Whenever: Interview with Alan Ayckbourn
This page contains extracts from a 2018 interview with Alan Ayckbourn about Whenever.Why include the theme of time travel as the main situation of the play?
Alan Ayckbourn: I have written a great deal of science fiction over my career, both for adults and younger audiences, too numerous to list here. Time travel is and always has been an important strand of science fiction writing right back to H G Wells.
Do you see the events of the play resulting from the actions of human curiosity, or that of human selfishness?
Both. For one uncle it is a genuine quest for scientific advancement, for the other an opportunity to further his own ends.
When Emily continually runs away from variations of Lucas and Charity through time, are the consequences of catastrophic events on human evolution intentional, or are these side-lined to focus on the life of the heroine?

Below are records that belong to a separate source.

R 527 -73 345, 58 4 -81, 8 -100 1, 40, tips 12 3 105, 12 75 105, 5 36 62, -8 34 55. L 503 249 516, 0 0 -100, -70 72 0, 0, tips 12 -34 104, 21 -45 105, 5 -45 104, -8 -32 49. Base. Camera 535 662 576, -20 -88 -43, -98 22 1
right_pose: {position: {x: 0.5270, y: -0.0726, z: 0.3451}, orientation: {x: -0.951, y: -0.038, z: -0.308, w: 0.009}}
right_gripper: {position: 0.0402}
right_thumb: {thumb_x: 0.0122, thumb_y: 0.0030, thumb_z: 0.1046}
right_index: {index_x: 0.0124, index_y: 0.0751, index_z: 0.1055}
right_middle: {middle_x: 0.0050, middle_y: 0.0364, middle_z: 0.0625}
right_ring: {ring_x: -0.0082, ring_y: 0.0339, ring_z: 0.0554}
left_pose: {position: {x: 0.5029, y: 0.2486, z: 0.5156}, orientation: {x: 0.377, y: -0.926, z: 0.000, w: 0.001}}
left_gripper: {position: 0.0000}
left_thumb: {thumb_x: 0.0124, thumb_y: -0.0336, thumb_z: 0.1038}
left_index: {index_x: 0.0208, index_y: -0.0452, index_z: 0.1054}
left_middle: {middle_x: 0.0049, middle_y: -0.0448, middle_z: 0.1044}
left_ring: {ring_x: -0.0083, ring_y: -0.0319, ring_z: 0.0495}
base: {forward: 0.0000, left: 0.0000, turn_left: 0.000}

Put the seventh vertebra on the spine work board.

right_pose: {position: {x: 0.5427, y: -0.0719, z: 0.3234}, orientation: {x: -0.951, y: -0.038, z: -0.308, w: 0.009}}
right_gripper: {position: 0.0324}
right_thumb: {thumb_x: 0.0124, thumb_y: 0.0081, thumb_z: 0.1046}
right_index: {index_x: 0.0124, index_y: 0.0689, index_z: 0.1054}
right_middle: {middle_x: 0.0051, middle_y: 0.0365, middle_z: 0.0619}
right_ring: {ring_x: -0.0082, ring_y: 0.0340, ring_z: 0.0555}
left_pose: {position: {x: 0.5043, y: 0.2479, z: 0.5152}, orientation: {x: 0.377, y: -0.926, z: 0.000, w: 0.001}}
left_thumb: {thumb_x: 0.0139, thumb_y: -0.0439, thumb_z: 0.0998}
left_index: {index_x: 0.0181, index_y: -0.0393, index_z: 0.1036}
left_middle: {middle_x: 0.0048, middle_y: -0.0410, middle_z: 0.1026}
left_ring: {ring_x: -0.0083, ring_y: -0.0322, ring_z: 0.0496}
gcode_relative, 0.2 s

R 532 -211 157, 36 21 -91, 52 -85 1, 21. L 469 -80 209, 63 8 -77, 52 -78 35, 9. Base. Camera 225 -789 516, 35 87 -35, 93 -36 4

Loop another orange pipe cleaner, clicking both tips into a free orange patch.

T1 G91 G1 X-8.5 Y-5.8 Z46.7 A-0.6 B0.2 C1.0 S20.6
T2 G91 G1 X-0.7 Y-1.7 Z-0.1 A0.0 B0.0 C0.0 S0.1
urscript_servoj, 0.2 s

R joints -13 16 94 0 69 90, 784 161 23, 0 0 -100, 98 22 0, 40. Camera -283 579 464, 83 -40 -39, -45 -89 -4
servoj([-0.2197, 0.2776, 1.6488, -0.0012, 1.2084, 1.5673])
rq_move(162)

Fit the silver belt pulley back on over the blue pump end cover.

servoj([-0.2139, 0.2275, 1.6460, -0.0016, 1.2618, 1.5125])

The piece can work on various levels. Yes, she is fleeing forwards in time. We see the social changes which have occurred from Victorian times through the 20th century and then through into far the distant future. In doing so we also observe the social progress made by women and, more broadly, first the rise and then the decline of mankind in general. It is also, more slyly, the retelling of The Wizard of Oz tale, with the heroine meeting first the scarecrow, then the tin man, the cowardly lion and finally the wizard herself
What were the audience meant to learn from this play? Though classified as a 'family' play, does it offer a universal message on the effects of technological advances/time travel?
It is intended as a cautionary tale, in the way most science fiction is. “As you sow, so shall ye reap. We are creatures of free will. Our civilisation lives or dies as a result of the future paths we choose. Never truer than now!
Is the stunted language of Char Tee intended to show the results of time travel, in escaping the past, and its affectation of human extinction?
It’s a prediction that language as we know it, certainly the language of literature, will surely decline as our personal vocabularies grow smaller and as we communicate ever more tersely with increased abbreviation and the proliferation of machine code and ‘textspeak’ and ‘emoticons’.
How do you feel introducing these themes in a musical has affected their reception, and the play’s reception overall?
I thought it interesting to feature such inherently serious issues into a musical, unusual at the time and still quite rare today. An audience for a musical is never usually encouraged to take in the words. After all it’s the music they’ve come to hear and spectacle to look at. I guess some of the audience weren’t quite ready for something pitched at this level and some of them may have found it a bit “heavy”. But so long as a few of them took something away with them to think about, I’m happy. After all, what’s more important than the future of humanity? Unlike in Whenever, none of us gets a second chance.